In fact, I was great at entertaining Mom on those days when Dad couldn’t quite manage to get out of bed. The dark days he was on the down side of his bipolar disorder, Mom and I hung out. It sucked that Dad was so depressed, but at least Mom and I had each other for company. Dad’s crazy highs weren’t much better. It was best when Dad took his meds and was right in the middle—good old Dad—telling dumb jokes, eating too many doughnuts and loving my mom and me more than anything else in the world.

Those thoughts open up a gaping hole in my heart, so I shake my head to dislodge them and focus on the screen. I scroll through a bunch of tricks I already know until I find a new one.

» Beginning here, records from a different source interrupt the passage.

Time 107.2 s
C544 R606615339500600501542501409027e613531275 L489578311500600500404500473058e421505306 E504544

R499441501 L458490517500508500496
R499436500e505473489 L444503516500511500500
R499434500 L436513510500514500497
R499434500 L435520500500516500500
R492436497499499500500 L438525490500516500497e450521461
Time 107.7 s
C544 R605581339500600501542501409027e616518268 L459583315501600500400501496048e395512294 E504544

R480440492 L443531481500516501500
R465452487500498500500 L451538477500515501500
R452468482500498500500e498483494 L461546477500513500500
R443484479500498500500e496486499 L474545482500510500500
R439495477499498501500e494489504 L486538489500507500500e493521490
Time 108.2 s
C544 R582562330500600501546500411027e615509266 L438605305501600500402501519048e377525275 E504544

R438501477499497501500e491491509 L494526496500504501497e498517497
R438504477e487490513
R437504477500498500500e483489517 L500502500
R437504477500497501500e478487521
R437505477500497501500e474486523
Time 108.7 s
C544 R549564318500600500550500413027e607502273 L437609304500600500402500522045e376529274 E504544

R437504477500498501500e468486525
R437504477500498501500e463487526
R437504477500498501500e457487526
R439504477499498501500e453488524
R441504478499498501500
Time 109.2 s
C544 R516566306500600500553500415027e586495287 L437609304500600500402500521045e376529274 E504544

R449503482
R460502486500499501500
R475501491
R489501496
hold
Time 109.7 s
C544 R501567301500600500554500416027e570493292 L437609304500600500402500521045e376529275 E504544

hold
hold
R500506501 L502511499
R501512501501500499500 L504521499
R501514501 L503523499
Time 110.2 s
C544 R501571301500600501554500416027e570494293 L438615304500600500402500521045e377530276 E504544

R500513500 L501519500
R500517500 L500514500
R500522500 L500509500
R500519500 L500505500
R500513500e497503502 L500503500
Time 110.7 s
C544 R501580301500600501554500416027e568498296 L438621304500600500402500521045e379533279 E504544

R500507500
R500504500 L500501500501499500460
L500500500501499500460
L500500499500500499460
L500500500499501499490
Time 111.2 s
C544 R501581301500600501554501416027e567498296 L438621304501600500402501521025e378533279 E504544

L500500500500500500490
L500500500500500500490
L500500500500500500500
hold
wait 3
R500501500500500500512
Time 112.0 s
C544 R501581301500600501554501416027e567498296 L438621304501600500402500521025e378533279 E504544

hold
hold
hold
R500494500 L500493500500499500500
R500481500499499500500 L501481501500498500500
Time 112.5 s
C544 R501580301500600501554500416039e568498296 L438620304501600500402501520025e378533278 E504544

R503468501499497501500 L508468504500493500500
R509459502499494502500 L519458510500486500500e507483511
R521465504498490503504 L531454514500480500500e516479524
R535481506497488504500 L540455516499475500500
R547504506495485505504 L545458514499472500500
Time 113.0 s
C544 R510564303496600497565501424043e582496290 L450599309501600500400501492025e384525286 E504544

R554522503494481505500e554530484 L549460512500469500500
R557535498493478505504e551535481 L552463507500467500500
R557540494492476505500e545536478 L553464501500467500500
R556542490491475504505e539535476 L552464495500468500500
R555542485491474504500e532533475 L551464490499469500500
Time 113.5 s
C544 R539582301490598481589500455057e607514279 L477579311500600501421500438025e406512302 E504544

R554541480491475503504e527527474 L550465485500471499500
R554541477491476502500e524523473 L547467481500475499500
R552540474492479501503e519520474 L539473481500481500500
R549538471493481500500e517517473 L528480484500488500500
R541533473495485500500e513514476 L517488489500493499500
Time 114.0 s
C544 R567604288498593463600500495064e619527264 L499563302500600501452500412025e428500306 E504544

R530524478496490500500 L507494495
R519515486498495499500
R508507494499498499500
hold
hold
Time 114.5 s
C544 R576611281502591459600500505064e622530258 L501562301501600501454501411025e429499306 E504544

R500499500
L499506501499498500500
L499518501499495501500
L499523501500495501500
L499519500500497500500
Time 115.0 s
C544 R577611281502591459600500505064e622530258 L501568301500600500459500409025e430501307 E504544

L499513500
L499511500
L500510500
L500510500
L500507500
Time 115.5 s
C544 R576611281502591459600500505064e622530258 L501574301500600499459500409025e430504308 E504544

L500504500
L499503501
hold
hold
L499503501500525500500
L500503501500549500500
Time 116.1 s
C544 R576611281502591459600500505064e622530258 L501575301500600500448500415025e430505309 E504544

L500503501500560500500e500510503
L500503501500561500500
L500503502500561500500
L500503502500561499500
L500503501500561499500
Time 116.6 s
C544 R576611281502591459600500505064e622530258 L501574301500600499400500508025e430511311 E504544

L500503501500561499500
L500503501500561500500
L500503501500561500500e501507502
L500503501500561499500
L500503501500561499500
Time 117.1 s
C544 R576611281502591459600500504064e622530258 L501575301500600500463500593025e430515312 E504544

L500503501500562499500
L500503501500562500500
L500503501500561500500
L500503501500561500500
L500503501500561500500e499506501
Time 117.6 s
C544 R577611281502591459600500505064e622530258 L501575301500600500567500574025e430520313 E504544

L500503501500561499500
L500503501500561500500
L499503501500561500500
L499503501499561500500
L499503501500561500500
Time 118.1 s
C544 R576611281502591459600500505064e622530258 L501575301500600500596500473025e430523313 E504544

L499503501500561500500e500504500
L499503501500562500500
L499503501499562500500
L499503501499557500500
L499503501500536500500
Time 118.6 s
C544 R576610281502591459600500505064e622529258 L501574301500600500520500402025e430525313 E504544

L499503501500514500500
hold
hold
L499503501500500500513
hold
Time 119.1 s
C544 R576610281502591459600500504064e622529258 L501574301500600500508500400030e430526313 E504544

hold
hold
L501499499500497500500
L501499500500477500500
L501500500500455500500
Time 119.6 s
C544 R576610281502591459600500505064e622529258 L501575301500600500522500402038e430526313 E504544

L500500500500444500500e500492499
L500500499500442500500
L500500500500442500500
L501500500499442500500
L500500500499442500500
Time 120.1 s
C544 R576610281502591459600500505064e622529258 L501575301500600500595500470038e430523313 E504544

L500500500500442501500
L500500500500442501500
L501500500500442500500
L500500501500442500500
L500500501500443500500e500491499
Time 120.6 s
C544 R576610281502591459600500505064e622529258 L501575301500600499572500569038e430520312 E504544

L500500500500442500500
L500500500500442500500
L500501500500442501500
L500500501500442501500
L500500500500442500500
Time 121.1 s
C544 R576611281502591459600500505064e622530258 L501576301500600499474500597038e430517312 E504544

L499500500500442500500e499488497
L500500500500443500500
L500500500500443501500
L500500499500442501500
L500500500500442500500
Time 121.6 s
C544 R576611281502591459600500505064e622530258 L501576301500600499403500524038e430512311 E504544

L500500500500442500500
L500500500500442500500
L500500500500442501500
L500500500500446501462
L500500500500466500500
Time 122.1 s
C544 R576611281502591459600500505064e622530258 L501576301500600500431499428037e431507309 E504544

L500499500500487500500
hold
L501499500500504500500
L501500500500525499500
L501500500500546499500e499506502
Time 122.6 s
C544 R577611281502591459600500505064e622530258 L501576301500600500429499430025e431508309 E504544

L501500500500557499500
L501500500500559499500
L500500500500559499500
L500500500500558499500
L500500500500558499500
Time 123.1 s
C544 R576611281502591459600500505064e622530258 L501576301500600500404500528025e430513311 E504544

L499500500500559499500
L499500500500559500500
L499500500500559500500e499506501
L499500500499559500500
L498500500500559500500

But I’ll need a couple supplies.

Downstairs in the kitchen, I find what I need.

“Nu?” Bubbie asks. “What are those for?”

I shake a cloth napkin out and mysteriously drape it over a pepper shaker. “Wouldn’t you like to know?”

Bubbie laughs. “Maybe I wouldn’t.”

“It’s for a magic trick.”

Bubbie holds up her arm and pinches a tiny bit of skin underneath, between her elbow and shoulder. “Maybe you can figure out how to make this disappear.”

I shake my head. “Do you have a coin?”

“Who wants to know?”

I give Bubbie the look, and she finds her purse and fishes out a penny. “Don’t spend it all in one place,” she says, and hands it to me.

“Cheapskate,” I joke as I cradle my items and head toward the stairs.

“Good luck, Merlin,” she calls.

“Who?”

“Never mind!”

I spend the next hour practicing the new trick. Again and again. It’s the only way to get it perfect. “This is my coolest trick ever,” I say to no one.

Then I realize that besides Mom and Bubbie, I don’t have anyone to try the trick out on. That’s a depressing thought. I realize my number one priority when I start at Gator Lake Middle should be making friends. Maybe I’ll have better luck there than I did at my school in Jersey.

Maybe at Gator Lake Middle, they’ll appear like magic.